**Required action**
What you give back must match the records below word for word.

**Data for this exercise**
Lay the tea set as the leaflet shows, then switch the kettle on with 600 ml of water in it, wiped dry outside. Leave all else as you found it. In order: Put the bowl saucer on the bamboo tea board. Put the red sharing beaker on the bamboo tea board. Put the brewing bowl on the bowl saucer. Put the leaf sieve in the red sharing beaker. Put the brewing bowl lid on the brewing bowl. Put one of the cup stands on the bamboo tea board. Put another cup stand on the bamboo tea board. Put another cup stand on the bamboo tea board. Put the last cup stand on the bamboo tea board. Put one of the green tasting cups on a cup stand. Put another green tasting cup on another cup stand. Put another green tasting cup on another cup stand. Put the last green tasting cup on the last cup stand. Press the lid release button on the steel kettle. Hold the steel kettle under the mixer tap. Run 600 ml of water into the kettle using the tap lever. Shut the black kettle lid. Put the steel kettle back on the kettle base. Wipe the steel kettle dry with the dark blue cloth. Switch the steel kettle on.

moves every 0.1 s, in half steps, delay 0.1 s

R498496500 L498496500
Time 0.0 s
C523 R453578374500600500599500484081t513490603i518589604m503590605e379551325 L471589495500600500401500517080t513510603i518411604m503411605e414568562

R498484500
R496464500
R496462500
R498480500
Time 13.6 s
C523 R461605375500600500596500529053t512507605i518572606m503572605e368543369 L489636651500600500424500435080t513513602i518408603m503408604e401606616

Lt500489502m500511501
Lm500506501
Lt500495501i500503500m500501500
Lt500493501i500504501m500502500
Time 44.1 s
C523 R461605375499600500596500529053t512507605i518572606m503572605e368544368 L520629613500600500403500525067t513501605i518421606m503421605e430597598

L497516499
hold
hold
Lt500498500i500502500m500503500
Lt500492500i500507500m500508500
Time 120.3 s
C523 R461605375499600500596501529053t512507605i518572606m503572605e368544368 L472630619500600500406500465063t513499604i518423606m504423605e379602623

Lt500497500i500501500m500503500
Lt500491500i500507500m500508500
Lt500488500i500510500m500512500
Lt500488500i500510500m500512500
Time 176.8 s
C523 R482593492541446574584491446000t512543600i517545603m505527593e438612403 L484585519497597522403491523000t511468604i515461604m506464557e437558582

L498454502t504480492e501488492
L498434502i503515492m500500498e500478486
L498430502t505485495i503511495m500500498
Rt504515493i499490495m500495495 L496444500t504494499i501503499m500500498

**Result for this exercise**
Lay the tea set as the leaflet shows, then switch the kettle on with 600 ml of water in it, wiped dry outside. Leave all else as you found it. In order: Put the bowl saucer on the bamboo tea board. Put the red sharing beaker on the bamboo tea board. Put the brewing bowl on the bowl saucer. Put the leaf sieve in the red sharing beaker. Put the brewing bowl lid on the brewing bowl. Put one of the cup stands on the bamboo tea board. Put another cup stand on the bamboo tea board. Put another cup stand on the bamboo tea board. Put the last cup stand on the bamboo tea board. Put one of the green tasting cups on a cup stand. Put another green tasting cup on another cup stand. Put another green tasting cup on another cup stand. Put the last green tasting cup on the last cup stand. Press the lid release button on the steel kettle. Hold the steel kettle under the mixer tap. Run 600 ml of water into the kettle using the tap lever. Shut the black kettle lid. Put the steel kettle back on the kettle base. Wipe the steel kettle dry with the dark blue cloth. Switch the steel kettle on.

moves every 0.1 s, in half steps, delay 0.1 s

R498496500 L498496500
Time 0.0 s
C523 R453578374500600500599500484081t513490603i518589604m503590605e379551325 L471589495500600500401500517080t513510603i518411604m503411605e414568562

R498484500
R496464500
R496462500
R498480500
Time 13.6 s
C523 R461605375500600500596500529053t512507605i518572606m503572605e368543369 L489636651500600500424500435080t513513602i518408603m503408604e401606616

Lt500489502m500511501
Lm500506501
Lt500495501i500503500m500501500
Lt500493501i500504501m500502500
Time 44.1 s
C523 R461605375499600500596500529053t512507605i518572606m503572605e368544368 L520629613500600500403500525067t513501605i518421606m503421605e430597598

L497516499
hold
hold
Lt500498500i500502500m500503500
Lt500492500i500507500m500508500
Time 120.3 s
C523 R461605375499600500596501529053t512507605i518572606m503572605e368544368 L472630619500600500406500465063t513499604i518423606m504423605e379602623

Lt500497500i500501500m500503500
Lt500491500i500507500m500508500
Lt500488500i500510500m500512500
Lt500488500i500510500m500512500
Time 176.8 s
C523 R482593492541446574584491446000t512543600i517545603m505527593e438612403 L484585519497597522403491523000t511468604i515461604m506464557e437558582

L498454502t504480492e501488492
L498434502i503515492m500500498e500478486
L498430502t505485495i503511495m500500498
Rt504515493i499490495m500495495 L496444500t504494499i501503499m500500498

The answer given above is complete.